10: Episode 2; Lewis Arnold; Jonathan Brackley & Sam Vincent; 6 November 2016 (UK); 2.27 (UK)
20 February 2017 (US): 0.57 (US)
Hester tortures the captive for information, to Max and Leo's horror, and discovers that the conscious synths are being held in a facility called the Silo. Mia's boss Ed begins to become suspicious of her behaviour and discovers her true nature when she is burned. Distraught, she argues with Leo over whether they are capable of leading the way for the new synths when they have barely lived themselves. Laura considers whether or not to represent Niska, ultimately agreeing to after Niska turns herself over to the authorities. Mattie retrieves Odi from the scrapheap. Without Milo's knowledge, Athena unsuccessfully attempts to transfer V into the body of one of the conscious synths. Karen and Pete learn of a class of synths being sold on the black market known as seraphim. Max secretly releases the prisoner, but Hester pursues him and drowns him in a puddle.

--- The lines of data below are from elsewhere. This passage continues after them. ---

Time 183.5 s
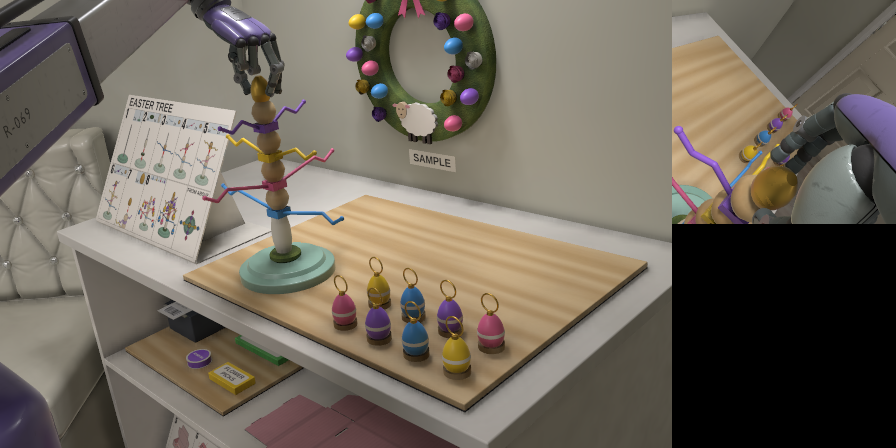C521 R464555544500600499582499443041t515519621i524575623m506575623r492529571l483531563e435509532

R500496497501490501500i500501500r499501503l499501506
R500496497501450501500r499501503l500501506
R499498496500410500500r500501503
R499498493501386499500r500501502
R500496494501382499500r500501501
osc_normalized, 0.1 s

11: Episode 3; Carl Tibbetts; Charlie Covell & Iain Weatherby; 13 November 2016 (UK); 1.87 (UK)
27 February 2017 (US): 0.42 (US)
Following the disappearance of their captive, Leo and the synths are forced to abandon their hideout, although Mia decides to stay to pursue her romantic feelings for Ed. Niska's consciousness tests begin and Laura struggles to elicit an emotional response from her. Mattie finds Laura's copy of the consciousness code and awakens Odi. While Joe becomes concerned about Sophie's increasingly deadpan behaviour, Toby befriends a 'synthie' named Renie who is devoted to acting like a synth. Karen returns to work, but her bag splits at the pub, forcing Pete to deactivate and drain her. Athena visits her comatose daughter in hospital, whose mind has been digitised in the form of V, and later blackmails Hobb into giving her information on the original conscious synths.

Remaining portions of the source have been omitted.